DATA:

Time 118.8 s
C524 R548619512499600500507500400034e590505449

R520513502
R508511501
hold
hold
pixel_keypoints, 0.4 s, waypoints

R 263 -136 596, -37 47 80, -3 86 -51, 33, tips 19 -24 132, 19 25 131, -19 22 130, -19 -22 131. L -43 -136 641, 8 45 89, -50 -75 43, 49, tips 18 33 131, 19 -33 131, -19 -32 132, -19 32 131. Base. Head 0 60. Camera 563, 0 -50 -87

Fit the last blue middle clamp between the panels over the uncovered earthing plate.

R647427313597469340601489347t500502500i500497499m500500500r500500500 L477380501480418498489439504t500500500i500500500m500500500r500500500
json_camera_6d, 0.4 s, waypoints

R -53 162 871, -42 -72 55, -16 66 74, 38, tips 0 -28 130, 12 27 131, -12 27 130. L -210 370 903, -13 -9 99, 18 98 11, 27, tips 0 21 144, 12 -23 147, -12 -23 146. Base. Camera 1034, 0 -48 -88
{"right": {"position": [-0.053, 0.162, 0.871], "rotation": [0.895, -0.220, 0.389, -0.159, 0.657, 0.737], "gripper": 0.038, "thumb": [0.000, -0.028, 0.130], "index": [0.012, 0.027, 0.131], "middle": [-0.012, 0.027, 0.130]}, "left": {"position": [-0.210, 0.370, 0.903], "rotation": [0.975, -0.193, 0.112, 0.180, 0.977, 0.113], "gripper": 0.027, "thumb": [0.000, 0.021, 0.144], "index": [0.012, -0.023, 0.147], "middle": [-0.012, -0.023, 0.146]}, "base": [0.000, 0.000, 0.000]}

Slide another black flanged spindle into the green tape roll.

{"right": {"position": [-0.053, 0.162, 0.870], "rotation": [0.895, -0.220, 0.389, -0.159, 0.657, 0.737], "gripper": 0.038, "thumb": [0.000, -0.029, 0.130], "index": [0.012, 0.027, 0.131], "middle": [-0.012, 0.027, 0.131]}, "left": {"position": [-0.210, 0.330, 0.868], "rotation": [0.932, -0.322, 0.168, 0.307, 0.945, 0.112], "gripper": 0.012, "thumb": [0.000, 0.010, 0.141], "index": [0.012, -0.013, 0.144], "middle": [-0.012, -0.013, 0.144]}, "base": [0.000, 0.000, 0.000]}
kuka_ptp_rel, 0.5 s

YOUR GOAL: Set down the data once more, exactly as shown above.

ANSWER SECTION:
Time 118.8 s
C524 R548619512499600500507500400034e590505449

R520513502
R508511501
hold
hold
pixel_keypoints, 0.4 s, waypoints

R 263 -136 596, -37 47 80, -3 86 -51, 33, tips 19 -24 132, 19 25 131, -19 22 130, -19 -22 131. L -43 -136 641, 8 45 89, -50 -75 43, 49, tips 18 33 131, 19 -33 131, -19 -32 132, -19 32 131. Base. Head 0 60. Camera 563, 0 -50 -87

Fit the last blue middle clamp between the panels over the uncovered earthing plate.

R647427313597469340601489347t500502500i500497499m500500500r500500500 L477380501480418498489439504t500500500i500500500m500500500r500500500
json_camera_6d, 0.4 s, waypoints

R -53 162 871, -42 -72 55, -16 66 74, 38, tips 0 -28 130, 12 27 131, -12 27 130. L -210 370 903, -13 -9 99, 18 98 11, 27, tips 0 21 144, 12 -23 147, -12 -23 146. Base. Camera 1034, 0 -48 -88
{"right": {"position": [-0.053, 0.162, 0.871], "rotation": [0.895, -0.220, 0.389, -0.159, 0.657, 0.737], "gripper": 0.038, "thumb": [0.000, -0.028, 0.130], "index": [0.012, 0.027, 0.131], "middle": [-0.012, 0.027, 0.130]}, "left": {"position": [-0.210, 0.370, 0.903], "rotation": [0.975, -0.193, 0.112, 0.180, 0.977, 0.113], "gripper": 0.027, "thumb": [0.000, 0.021, 0.144], "index": [0.012, -0.023, 0.147], "middle": [-0.012, -0.023, 0.146]}, "base": [0.000, 0.000, 0.000]}

Slide another black flanged spindle into the green tape roll.

{"right": {"position": [-0.053, 0.162, 0.870], "rotation": [0.895, -0.220, 0.389, -0.159, 0.657, 0.737], "gripper": 0.038, "thumb": [0.000, -0.029, 0.130], "index": [0.012, 0.027, 0.131], "middle": [-0.012, 0.027, 0.131]}, "left": {"position": [-0.210, 0.330, 0.868], "rotation": [0.932, -0.322, 0.168, 0.307, 0.945, 0.112], "gripper": 0.012, "thumb": [0.000, 0.010, 0.141], "index": [0.012, -0.013, 0.144], "middle": [-0.012, -0.013, 0.144]}, "base": [0.000, 0.000, 0.000]}
kuka_ptp_rel, 0.5 s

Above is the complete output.